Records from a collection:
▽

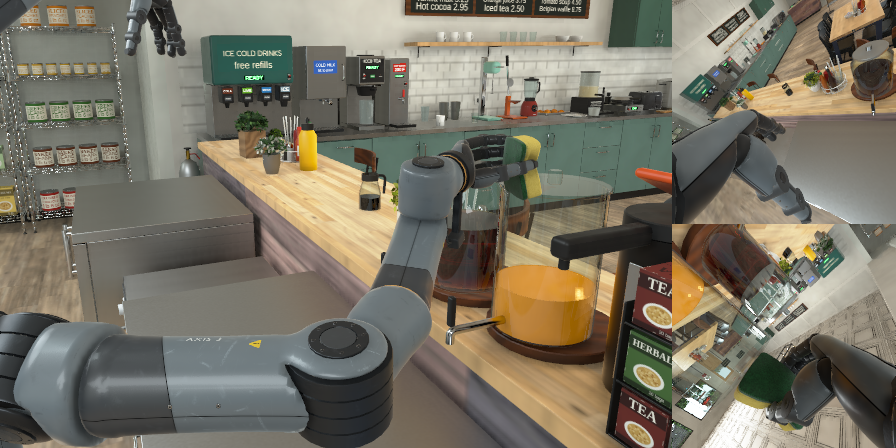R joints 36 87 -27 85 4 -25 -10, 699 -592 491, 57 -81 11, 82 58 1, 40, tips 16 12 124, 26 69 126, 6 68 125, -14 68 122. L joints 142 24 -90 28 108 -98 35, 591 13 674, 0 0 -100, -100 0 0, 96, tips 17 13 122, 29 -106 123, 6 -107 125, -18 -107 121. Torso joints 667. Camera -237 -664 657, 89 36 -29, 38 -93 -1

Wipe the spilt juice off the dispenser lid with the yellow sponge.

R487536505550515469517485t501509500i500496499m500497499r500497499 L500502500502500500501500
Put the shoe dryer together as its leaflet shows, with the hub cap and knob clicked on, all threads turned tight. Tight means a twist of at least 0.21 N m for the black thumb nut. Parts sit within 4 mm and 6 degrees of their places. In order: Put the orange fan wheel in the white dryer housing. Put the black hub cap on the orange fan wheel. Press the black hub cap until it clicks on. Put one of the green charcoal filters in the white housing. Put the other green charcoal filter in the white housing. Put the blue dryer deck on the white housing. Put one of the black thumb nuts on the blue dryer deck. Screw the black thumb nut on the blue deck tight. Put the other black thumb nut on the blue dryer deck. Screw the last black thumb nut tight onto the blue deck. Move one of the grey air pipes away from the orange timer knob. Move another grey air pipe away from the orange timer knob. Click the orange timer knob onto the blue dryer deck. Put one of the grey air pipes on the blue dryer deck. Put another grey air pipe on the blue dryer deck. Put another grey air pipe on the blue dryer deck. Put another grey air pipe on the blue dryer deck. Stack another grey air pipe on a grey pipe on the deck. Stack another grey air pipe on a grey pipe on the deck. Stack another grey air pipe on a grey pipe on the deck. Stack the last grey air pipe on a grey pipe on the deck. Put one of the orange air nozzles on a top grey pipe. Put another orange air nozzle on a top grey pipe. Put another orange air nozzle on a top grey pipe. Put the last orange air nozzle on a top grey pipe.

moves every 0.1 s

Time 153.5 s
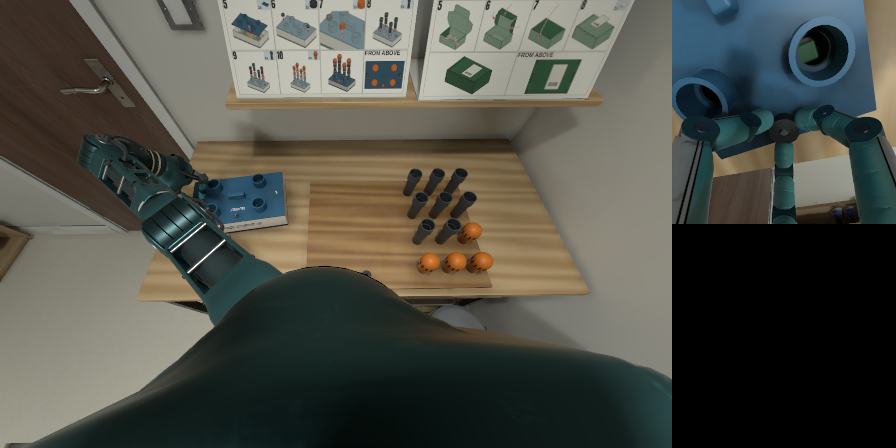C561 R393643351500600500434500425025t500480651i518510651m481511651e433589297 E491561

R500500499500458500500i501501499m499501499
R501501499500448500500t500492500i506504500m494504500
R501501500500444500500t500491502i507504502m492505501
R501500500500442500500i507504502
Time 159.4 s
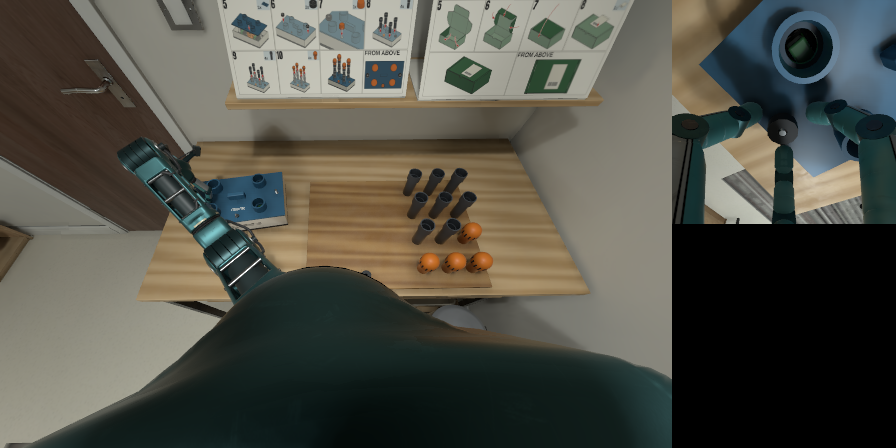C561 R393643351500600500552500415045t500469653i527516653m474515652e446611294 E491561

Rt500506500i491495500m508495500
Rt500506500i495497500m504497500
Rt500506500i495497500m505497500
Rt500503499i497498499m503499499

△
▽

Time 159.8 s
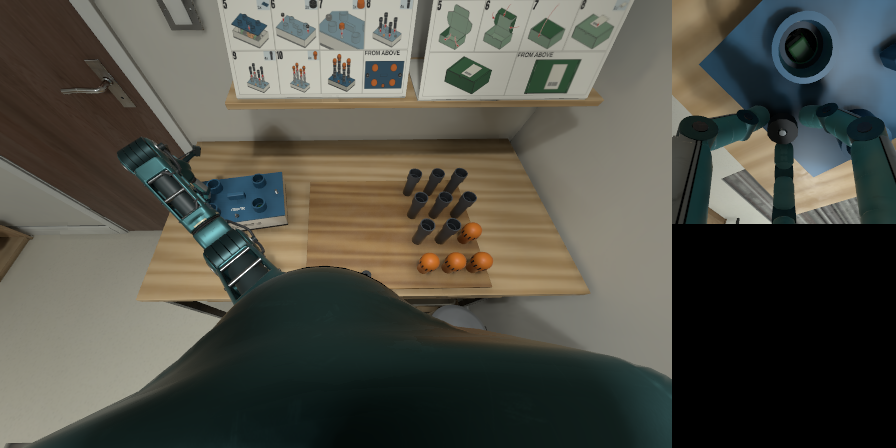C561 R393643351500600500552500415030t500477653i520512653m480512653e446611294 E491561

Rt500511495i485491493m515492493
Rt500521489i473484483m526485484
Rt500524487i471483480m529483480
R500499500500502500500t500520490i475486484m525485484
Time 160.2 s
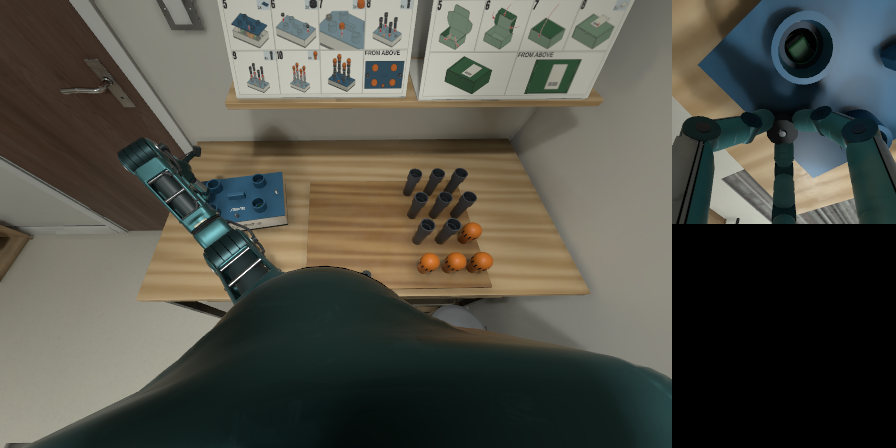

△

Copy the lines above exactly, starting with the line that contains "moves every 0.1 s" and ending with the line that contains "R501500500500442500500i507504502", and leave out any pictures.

moves every 0.1 s

Time 153.5 s
C561 R393643351500600500434500425025t500480651i518510651m481511651e433589297 E491561

R500500499500458500500i501501499m499501499
R501501499500448500500t500492500i506504500m494504500
R501501500500444500500t500491502i507504502m492505501
R501500500500442500500i507504502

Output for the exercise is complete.